Maggie Grace sigue luciendo su palmito como hija de nuestro héroe, del suyo, de toda persona corriente. Esta vez con la promesa de una nueva vida, convirtiendo a Mills en abuelo, sugiriendo con ello quizá el final de las aventuras del exagente del gobierno con el que sería mejor no meterse ni un poco. En cualquier caso, ahora Neeson declara que no le importaría interpretar una cuarta entrega. Las cifras hablarán tarde o temprano, y cómo no, será decisión de Luc Besson, quien cada vez se molesta menos en escribir guiones decentes. Si la fórmula funciona, ¿para qué?

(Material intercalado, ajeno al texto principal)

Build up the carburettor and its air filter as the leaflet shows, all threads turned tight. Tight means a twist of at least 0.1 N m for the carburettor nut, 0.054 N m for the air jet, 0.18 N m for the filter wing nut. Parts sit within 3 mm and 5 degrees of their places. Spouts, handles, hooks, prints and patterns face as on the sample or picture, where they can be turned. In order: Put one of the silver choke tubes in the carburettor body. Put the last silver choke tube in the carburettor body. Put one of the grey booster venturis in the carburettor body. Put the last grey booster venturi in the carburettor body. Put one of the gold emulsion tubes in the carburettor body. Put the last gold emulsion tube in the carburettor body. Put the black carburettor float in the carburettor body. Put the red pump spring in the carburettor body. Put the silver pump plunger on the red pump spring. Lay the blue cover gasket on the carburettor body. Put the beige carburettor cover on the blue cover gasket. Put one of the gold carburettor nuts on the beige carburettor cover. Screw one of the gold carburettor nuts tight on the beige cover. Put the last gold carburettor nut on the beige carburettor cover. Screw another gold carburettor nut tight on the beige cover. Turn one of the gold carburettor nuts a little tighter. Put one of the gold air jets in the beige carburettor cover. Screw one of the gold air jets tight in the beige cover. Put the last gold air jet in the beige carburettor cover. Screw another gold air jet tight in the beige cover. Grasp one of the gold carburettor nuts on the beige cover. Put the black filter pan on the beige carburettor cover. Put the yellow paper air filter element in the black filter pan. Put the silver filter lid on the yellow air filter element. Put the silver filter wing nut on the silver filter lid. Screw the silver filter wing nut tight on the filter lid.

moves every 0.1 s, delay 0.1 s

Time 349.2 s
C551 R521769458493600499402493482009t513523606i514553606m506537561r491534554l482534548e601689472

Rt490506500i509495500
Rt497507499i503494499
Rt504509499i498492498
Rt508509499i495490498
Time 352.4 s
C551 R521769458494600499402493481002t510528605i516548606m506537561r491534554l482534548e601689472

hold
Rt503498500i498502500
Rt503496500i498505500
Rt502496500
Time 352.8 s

‘V3nganza’ no funciona por mucho que tenga a Neeson y Whitaker como reclamos del público, entre otras cosas porque le falta emoción por suprimir el suspense. Inexplicablemente los personajes deciden comunicar a los demás, y con ello al espectador, qué es lo que harán a continuación, anulando toda posible sorpresa argumental. Lo previsible nunca debería ser un fallo a considerar, salvo cuando es algo tan descarado que además deriva en aburrimiento por una sensación déjà vu más intensa que en otras ocasiones. Me juego algo a que si hay cuarta entrega le secuestran al nieto.